MouseHunt
- Developer: HitGrab, Inc.
- Type: Strategy, multiplayer
- Launched: 7 March 2008
- Platforms: Web browser; iOS; Android;
- Status: Active
- Website: mousehuntgame.com

= MouseHunt =

2008 video game

MouseHunt is a passive browser game in which players, referred to as hunters, catch mice with a variety of traps to earn experience points and virtual gold. MouseHunt was developed by HitGrab, Inc. under the direction of Bryan Freeman and Joel Auge, and was released to a select group of beta testers in early 2007. On 7 March 2008, MouseHunt was officially released to the general public. Just nine months later, MouseHunt earned a $250,000 grant from Facebook's seed fund fbFund. In 2011, it was shortlisted by Facebook as a top game with 50,000 to 100,000 users. It was one of the first games on Facebook to introduce a tradeable digital good (SUPER|brie+).

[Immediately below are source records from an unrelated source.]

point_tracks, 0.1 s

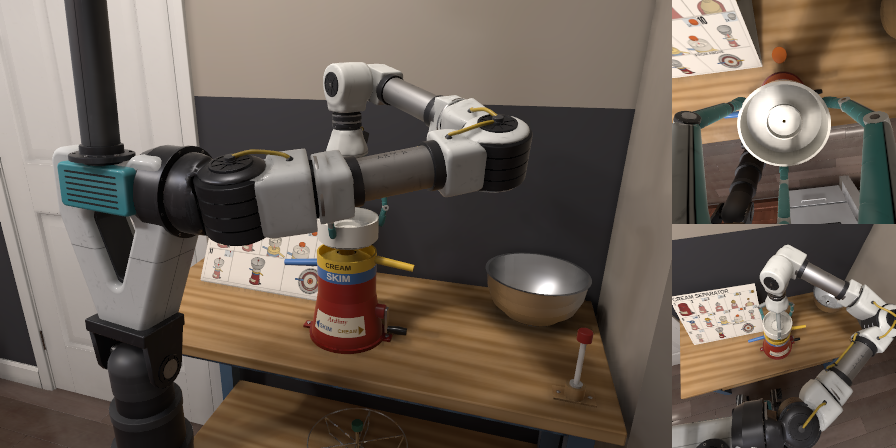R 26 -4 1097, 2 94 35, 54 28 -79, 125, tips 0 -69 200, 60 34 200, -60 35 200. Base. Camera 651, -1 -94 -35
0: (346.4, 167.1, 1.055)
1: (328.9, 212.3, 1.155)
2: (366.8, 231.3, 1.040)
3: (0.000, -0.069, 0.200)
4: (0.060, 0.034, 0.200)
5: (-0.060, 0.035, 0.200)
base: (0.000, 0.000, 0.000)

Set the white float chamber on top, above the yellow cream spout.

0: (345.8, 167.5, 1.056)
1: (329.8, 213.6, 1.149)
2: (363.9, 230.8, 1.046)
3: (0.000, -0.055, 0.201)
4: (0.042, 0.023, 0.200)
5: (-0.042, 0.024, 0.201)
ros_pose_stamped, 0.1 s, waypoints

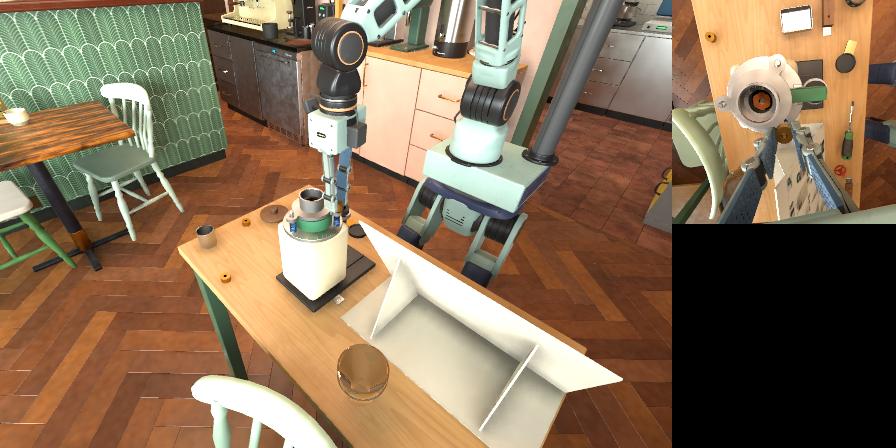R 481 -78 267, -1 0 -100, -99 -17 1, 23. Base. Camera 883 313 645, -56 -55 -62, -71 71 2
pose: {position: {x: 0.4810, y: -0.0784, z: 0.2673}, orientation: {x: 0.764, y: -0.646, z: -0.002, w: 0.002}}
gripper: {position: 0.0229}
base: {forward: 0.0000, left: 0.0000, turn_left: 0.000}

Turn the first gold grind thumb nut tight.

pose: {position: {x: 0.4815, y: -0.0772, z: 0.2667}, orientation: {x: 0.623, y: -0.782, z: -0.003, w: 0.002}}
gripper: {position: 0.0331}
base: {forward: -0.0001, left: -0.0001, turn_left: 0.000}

MouseHunt released mobile apps for iOS on 17 October 2012 and Android on 7 December 2012.

==Story==
MouseHunt is set in the fantasy kingdom of Gnawnia. The player is a hunter, commissioned by the King of Gnawnia to catch mice in a variety of environments using virtual traps, bases, and cheeses. Additional lore is unlocked by catching mice that drop Torn Pages, which describe the adventures and observations of Plankrun, the game's mythical first-ever hunter.

==Gameplay==
MouseHunt is a passive game, intended to be played while surfing the Web. The player, called a hunter, arms a trap (using cheese as bait) and can then sound the "Hunter's Horn" once every 15 minutes. If a player is playing the game for the first time, there is a special mission and the player can sound the "Hunter's Horn" once every 30 seconds. Every time the hunter's horn is sounded, they are taken on a hunt and have a possibility of catching a mouse. For each mouse the player catches, they get a unique reward, which is a certain number of points and gold, dependent on the breed of mouse captured. Automatic "Trap Checks" conducted every hour allow for a total of five opportunities to catch mice every hour. To ease out server load, Trap checks for different users are timed at either the :00, :15, :30 or :45 during the hour. However, one has to log in to sound the Hunter's Horn at least once per 24 hours for the automatic 'Trap Checks' to continue.

==Developers==
MouseHunt was developed by HitGrab Inc., a company based in Oakville, Ontario, Canada. MouseHunt was officially launched on 7 March 2008 after receiving praise from a group of 100 beta testers. MouseHunt version 1.0 was upgraded to version 2.0 on 6 October 2008, boasting significantly improved coding and design. MouseHunt version 3.0 (Longtail) was launched on 8 June 2010, reworking several aspects of the game's mechanics and interface.